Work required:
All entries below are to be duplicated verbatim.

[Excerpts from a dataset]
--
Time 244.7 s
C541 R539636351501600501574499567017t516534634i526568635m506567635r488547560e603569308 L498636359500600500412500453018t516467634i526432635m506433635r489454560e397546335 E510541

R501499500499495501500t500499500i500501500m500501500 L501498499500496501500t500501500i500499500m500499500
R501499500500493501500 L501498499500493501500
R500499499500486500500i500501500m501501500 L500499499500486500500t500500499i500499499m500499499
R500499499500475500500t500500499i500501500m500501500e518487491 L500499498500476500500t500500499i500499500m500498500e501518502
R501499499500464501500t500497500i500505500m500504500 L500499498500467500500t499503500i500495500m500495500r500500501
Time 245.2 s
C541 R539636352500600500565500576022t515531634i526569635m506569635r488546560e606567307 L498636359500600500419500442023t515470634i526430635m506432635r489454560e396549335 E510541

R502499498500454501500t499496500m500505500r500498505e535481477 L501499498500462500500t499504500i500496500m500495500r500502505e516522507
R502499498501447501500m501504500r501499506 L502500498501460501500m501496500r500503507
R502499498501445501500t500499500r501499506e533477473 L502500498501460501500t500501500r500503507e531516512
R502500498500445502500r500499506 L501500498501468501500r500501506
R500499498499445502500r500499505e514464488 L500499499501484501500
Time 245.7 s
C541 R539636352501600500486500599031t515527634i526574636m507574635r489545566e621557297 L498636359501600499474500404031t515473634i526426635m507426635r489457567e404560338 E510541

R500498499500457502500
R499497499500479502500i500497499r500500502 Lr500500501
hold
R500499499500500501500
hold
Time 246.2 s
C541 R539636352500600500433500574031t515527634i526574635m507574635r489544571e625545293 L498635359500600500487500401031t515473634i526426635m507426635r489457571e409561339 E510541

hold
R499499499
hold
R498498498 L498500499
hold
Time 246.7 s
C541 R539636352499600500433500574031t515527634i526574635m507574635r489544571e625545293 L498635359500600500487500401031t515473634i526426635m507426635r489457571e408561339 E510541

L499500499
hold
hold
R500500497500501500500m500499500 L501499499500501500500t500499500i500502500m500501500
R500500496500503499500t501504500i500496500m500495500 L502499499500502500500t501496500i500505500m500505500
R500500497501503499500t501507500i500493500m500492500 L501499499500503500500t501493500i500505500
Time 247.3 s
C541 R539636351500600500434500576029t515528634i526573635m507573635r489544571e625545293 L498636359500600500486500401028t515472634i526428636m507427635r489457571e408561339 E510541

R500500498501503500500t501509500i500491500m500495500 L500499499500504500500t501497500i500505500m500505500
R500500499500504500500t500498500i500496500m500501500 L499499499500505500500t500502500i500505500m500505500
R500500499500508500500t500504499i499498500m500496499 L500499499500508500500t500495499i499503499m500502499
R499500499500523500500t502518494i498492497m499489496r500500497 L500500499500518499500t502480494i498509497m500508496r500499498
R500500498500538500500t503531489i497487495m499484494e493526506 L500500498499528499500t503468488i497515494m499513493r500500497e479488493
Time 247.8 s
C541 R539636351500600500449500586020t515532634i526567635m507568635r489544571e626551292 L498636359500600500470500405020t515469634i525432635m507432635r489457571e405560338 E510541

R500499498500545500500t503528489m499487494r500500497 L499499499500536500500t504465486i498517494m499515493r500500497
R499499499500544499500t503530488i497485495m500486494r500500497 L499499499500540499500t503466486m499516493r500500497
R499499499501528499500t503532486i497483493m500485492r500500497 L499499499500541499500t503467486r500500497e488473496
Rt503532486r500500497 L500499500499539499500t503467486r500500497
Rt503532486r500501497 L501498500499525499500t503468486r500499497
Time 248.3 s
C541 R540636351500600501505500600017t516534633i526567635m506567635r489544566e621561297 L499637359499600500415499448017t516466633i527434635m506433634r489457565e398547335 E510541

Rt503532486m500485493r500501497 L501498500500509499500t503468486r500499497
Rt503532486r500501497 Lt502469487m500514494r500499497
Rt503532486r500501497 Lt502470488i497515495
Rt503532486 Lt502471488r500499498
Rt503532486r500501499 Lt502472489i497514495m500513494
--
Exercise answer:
Time 244.7 s
C541 R539636351501600501574499567017t516534634i526568635m506567635r488547560e603569308 L498636359500600500412500453018t516467634i526432635m506433635r489454560e397546335 E510541

R501499500499495501500t500499500i500501500m500501500 L501498499500496501500t500501500i500499500m500499500
R501499500500493501500 L501498499500493501500
R500499499500486500500i500501500m501501500 L500499499500486500500t500500499i500499499m500499499
R500499499500475500500t500500499i500501500m500501500e518487491 L500499498500476500500t500500499i500499500m500498500e501518502
R501499499500464501500t500497500i500505500m500504500 L500499498500467500500t499503500i500495500m500495500r500500501
Time 245.2 s
C541 R539636352500600500565500576022t515531634i526569635m506569635r488546560e606567307 L498636359500600500419500442023t515470634i526430635m506432635r489454560e396549335 E510541

R502499498500454501500t499496500m500505500r500498505e535481477 L501499498500462500500t499504500i500496500m500495500r500502505e516522507
R502499498501447501500m501504500r501499506 L502500498501460501500m501496500r500503507
R502499498501445501500t500499500r501499506e533477473 L502500498501460501500t500501500r500503507e531516512
R502500498500445502500r500499506 L501500498501468501500r500501506
R500499498499445502500r500499505e514464488 L500499499501484501500
Time 245.7 s
C541 R539636352501600500486500599031t515527634i526574636m507574635r489545566e621557297 L498636359501600499474500404031t515473634i526426635m507426635r489457567e404560338 E510541

R500498499500457502500
R499497499500479502500i500497499r500500502 Lr500500501
hold
R500499499500500501500
hold
Time 246.2 s
C541 R539636352500600500433500574031t515527634i526574635m507574635r489544571e625545293 L498635359500600500487500401031t515473634i526426635m507426635r489457571e409561339 E510541

hold
R499499499
hold
R498498498 L498500499
hold
Time 246.7 s
C541 R539636352499600500433500574031t515527634i526574635m507574635r489544571e625545293 L498635359500600500487500401031t515473634i526426635m507426635r489457571e408561339 E510541

L499500499
hold
hold
R500500497500501500500m500499500 L501499499500501500500t500499500i500502500m500501500
R500500496500503499500t501504500i500496500m500495500 L502499499500502500500t501496500i500505500m500505500
R500500497501503499500t501507500i500493500m500492500 L501499499500503500500t501493500i500505500
Time 247.3 s
C541 R539636351500600500434500576029t515528634i526573635m507573635r489544571e625545293 L498636359500600500486500401028t515472634i526428636m507427635r489457571e408561339 E510541

R500500498501503500500t501509500i500491500m500495500 L500499499500504500500t501497500i500505500m500505500
R500500499500504500500t500498500i500496500m500501500 L499499499500505500500t500502500i500505500m500505500
R500500499500508500500t500504499i499498500m500496499 L500499499500508500500t500495499i499503499m500502499
R499500499500523500500t502518494i498492497m499489496r500500497 L500500499500518499500t502480494i498509497m500508496r500499498
R500500498500538500500t503531489i497487495m499484494e493526506 L500500498499528499500t503468488i497515494m499513493r500500497e479488493
Time 247.8 s
C541 R539636351500600500449500586020t515532634i526567635m507568635r489544571e626551292 L498636359500600500470500405020t515469634i525432635m507432635r489457571e405560338 E510541

R500499498500545500500t503528489m499487494r500500497 L499499499500536500500t504465486i498517494m499515493r500500497
R499499499500544499500t503530488i497485495m500486494r500500497 L499499499500540499500t503466486m499516493r500500497
R499499499501528499500t503532486i497483493m500485492r500500497 L499499499500541499500t503467486r500500497e488473496
Rt503532486r500500497 L500499500499539499500t503467486r500500497
Rt503532486r500501497 L501498500499525499500t503468486r500499497
Time 248.3 s
C541 R540636351500600501505500600017t516534633i526567635m506567635r489544566e621561297 L499637359499600500415499448017t516466633i527434635m506433634r489457565e398547335 E510541

Rt503532486m500485493r500501497 L501498500500509499500t503468486r500499497
Rt503532486r500501497 Lt502469487m500514494r500499497
Rt503532486r500501497 Lt502470488i497515495
Rt503532486 Lt502471488r500499498
Rt503532486r500501499 Lt502472489i497514495m500513494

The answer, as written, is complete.